When considering air as a combination of a large number of molecules, it can be called a continuous medium. In it, individual particles can come into contact with each other. This representation makes it possible to significantly simplify the methods of studying air. In aerodynamics, there is such a thing as the reversibility of motion, which is widely used in the field of experiments for wind tunnels and in theoretical studies using the concept of air flow.
Important concept of aerodynamics
According to the principle of reversibility of motion, instead of considering the movement of a body in a stationary medium, we can consider the course of the medium in relation to a motionless body.
The speed of the incident unperturbed flow in reverse motion is equal to the speed of the body itself in still air.
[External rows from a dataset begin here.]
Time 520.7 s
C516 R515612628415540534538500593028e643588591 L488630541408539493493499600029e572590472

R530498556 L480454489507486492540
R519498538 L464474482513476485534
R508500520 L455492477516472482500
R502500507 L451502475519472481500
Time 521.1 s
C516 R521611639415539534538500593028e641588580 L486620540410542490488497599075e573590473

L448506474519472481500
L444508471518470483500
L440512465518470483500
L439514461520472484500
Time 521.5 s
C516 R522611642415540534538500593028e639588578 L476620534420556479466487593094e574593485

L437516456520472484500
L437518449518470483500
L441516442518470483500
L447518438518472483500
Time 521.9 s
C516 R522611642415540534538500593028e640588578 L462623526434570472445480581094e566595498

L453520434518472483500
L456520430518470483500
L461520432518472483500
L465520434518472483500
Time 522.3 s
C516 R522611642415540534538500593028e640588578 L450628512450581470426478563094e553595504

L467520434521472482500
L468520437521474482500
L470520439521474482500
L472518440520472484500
For a body that moves in still air, the aerodynamic forces will be the same as for a stationary one(static) body subjected to air flow. This rule works provided that the speed of the body in relation to the air is the same.
What is airflow and what are the basic concepts of it
There are different methods for studying the movement of gas or liquid particles. In one of them, streamlines are investigated. With this method, the motion of individual particles must be considered at a given point in time at a certain point in space. The directed movement of particles that move randomly is an air flow (a concept widely used in aerodynamics).
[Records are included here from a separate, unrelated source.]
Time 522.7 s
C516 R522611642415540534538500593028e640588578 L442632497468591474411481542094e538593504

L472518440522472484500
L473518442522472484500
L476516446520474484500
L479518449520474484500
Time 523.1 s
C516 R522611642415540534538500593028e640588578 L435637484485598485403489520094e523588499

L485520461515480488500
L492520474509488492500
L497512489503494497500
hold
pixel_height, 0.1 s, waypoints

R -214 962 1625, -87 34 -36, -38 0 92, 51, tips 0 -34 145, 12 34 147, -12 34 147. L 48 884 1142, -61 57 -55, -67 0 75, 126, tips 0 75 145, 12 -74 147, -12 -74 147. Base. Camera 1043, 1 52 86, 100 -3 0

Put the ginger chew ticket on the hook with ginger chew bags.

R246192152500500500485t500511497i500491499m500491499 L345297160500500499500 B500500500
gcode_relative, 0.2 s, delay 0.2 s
The movement of the air flow will be considered steady if at any point in the space it occupies, the density, pressure, direction and magnitude of its speed remain unchanged over time. If these parameters change, then the movement is considered unsteady.
The streamline is defined as follows: the tangent at each point to it coincides with the velocity vector at the same point. The totality of such streamlines forms an elementary jet. It is enclosed in a tube. Each individual trickle can be isolated and presented as flowing in isolation from the total air mass.
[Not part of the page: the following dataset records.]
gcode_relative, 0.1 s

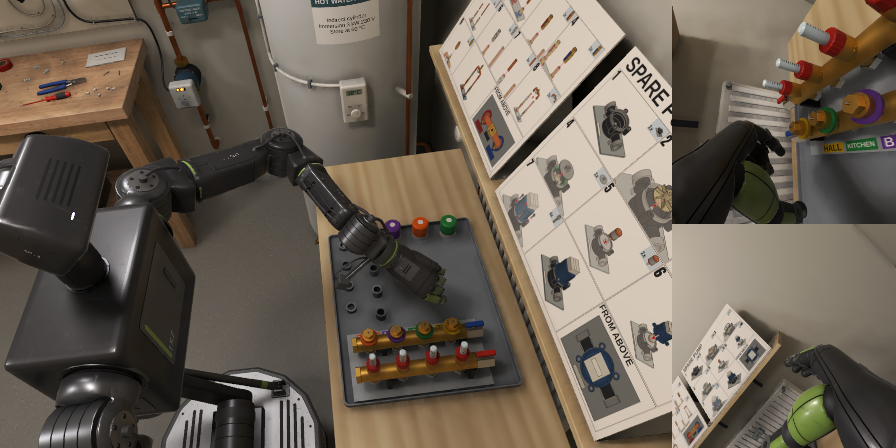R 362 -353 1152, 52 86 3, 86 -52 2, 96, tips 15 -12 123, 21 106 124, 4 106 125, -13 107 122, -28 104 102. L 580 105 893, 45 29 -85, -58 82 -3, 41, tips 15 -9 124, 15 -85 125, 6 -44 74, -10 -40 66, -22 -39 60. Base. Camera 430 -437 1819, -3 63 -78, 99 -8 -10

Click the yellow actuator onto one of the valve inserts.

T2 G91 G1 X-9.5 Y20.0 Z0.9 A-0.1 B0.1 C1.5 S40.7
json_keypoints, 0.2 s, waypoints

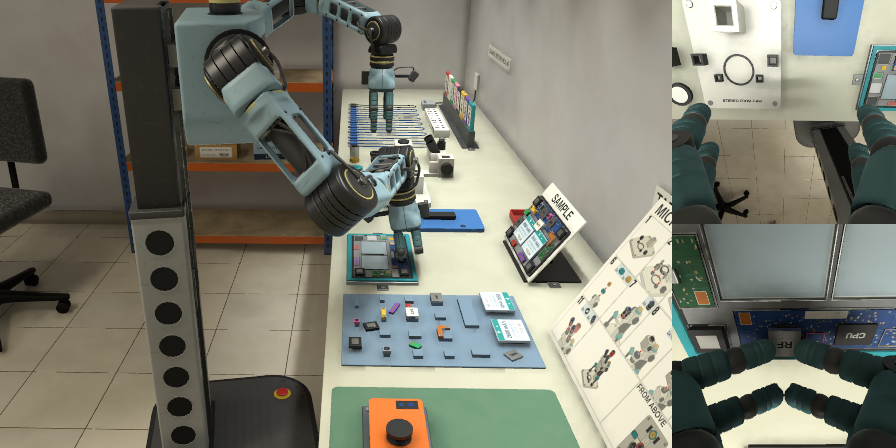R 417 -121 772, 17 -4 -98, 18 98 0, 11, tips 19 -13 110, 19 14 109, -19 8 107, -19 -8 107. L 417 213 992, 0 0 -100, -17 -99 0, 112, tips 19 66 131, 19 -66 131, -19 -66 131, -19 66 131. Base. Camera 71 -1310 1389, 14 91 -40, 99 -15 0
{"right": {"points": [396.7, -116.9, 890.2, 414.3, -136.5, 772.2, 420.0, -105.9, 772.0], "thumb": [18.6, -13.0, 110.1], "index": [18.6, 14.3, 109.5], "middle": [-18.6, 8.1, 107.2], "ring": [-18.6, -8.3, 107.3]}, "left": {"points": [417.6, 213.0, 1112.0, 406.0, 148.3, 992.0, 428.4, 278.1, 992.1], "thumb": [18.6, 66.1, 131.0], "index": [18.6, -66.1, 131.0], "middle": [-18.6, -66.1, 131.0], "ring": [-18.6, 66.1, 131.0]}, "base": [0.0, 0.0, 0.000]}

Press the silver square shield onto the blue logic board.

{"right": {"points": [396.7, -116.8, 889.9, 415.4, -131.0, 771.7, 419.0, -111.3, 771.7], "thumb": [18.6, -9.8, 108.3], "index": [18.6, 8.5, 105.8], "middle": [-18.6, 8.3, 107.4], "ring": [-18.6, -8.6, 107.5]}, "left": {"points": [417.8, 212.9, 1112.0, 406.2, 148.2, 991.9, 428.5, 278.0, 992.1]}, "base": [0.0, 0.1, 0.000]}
When the air stream is divided into streams, you can visualize its complex flow in space. The basic laws of motion can be applied to each individual jet. It is about the conservation of mass and energy. Using the equations for these laws, one can conduct a physical analysis of the interactions of air and a solid body.
Speed and type of movement
Regarding the nature of the flow, the air flow is turbulent and laminar. When the streams of air move in the same direction and are parallel to each other, this is a laminar flow. If the speed of air particles increases, then they begin to have, in addition to translational, other rapidly changing speeds. A stream of particles perpendicular to the direction of translational motion is formed. This is the chaotic - turbulent flow.
The formula for measuring airflow includes pressure, which is determined in many ways.
The speed of an incompressible flow is determined using the dependence of the difference between the total and static pressure in relation to the density of the air mass (Bernoulli equation): v=√2(p0-p)/p
This formula works for flows up to 70 m/s.
The air density is determined by the nomogram of pressure and temperature.
Pressure is usually measured with a liquid manometer.
The airflow rate will not be constant along the length of the pipeline. If the pressure decreases and the volume of air increases, then it constantly increases, contributing to an increase in the speed of the particles of the material. If the flow velocity is greater than 5 m/s, then additional noise may occur in the valves, rectangular bends and gratings of the device through which it passes.
Energy indicator
The formula by which power is determinedair flow (free), is as follows: N=0.5SrV³ (W). In this expression, N is the power, r is the air density, S is the area of the wind wheel affected by the flow (m²) and V is the wind speed (m/s).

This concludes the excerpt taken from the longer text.